Abstract Alzheimer’s disease (AD) is a neurodegenerative disorder that leads to dramatic effects on the affected individuals and their families. While the characterization of the genetic contribution to AD and underlying molecular mechanisms has advanced the understanding of the disease in recent years, studies have failed to find definitive mechanisms that account for disease progression. The influence of pathogens on AD potentially mediates an environmental impact on the established genetic contributions to AD. Here, we directly dissect the contribution of pathogen-related effects down to the cell-type-specific molecular basis by systematic profiling, computational integration, and experimental validation of the transcriptional signatures across individuals, brain regions, and cell types. In Aim 1, we use scRNA-seq in human, mouse, and human iPSC brain organoid samples of AD that are infected with Herpes Simplex Virus 1 or Cytomegalovirus (HSV-1/CMV) to generate millions of single- cell (sc) level maps with the end goal of a transcriptional atlas. In Aim 2, we analyze the resulting datasets and underlying molecular mechanisms, enabling us to discover and converge genes, pathways, cell types, and brain regions to functional and causal mechanisms that drive pathogen-related alterations.
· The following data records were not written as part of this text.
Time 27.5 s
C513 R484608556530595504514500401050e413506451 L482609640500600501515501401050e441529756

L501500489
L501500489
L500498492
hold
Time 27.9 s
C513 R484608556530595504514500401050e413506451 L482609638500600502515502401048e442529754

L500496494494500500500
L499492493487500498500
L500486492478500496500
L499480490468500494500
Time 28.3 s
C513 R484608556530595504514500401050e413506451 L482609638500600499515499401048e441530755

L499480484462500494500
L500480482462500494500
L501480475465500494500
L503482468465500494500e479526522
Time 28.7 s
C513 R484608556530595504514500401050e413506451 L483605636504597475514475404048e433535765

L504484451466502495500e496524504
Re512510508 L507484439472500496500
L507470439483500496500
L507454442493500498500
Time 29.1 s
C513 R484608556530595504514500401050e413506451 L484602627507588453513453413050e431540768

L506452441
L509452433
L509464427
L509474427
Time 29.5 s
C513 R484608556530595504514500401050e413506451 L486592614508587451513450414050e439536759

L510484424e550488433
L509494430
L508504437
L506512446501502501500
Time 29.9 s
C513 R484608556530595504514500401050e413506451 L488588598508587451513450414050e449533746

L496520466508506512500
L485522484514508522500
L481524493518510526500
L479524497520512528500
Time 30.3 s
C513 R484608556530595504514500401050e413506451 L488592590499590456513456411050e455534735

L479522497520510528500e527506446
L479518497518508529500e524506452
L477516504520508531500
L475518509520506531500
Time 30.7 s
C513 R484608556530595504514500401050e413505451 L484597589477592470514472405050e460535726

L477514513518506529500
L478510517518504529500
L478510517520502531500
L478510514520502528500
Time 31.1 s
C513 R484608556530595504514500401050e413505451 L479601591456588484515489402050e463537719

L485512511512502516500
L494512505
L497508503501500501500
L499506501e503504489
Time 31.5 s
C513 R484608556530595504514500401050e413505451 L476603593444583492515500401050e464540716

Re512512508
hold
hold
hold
In Aim 3, we use our well-established iPSC model to test our predicted mechanisms with both high-throughput and cell-type specific assays. The resulting datasets, computational predictions, and experimentally-supported mechanisms will shed light on the pathogen-related influences on AD pathology and will help deepen our understanding of the disease in general as we develop more personalized therapeutic approaches to treating AD.

抽象的 阿尔茨海默氏病（AD）是一种神经退行性疾病，会对受影响的受影响产生巨大影响 个人及其家人。而遗传贡献对AD和基础的表征 近年来，分子机制已经提高了对疾病的理解，研究未能 找到解释疾病进展的确定机制。病原体对AD的影响可能有可能 调解对既定的AD遗传贡献的环境影响。在这里，我们直接剖析了 与病原体相关的作用的贡献通过系统分析，降低对细胞类型的分子基础的贡献， 计算整合以及对个体的转录特征的实验验证，大脑 区域和细胞类型。在AIM 1中，我们在人类，小鼠和人IPSC脑器官样本中使用SCRNA-SEQ 被单纯疱疹病毒1或巨细胞病毒（HSV-1/CMV）感染的广告 单元格（SC）级别图，其最终目标是转录地图集的最终目标。在AIM 2中，我们分析了结果数据集和 潜在的分子机制，使我们能够发现和收敛基因，途径，细胞类型和 大脑区域到驱动病原体相关改变的功能和因果机制。在AIM 3中，我们使用 我们建立的IPSC模型以高通量和细胞类型测试我们的预测机制 具体测定。最终的数据集，计算预测和实验支持的机制 将阐明与病原体相关的对AD病理学的影响，并将有助于加深我们对 总体而言，当我们开发更个性化的治疗方法时，该疾病。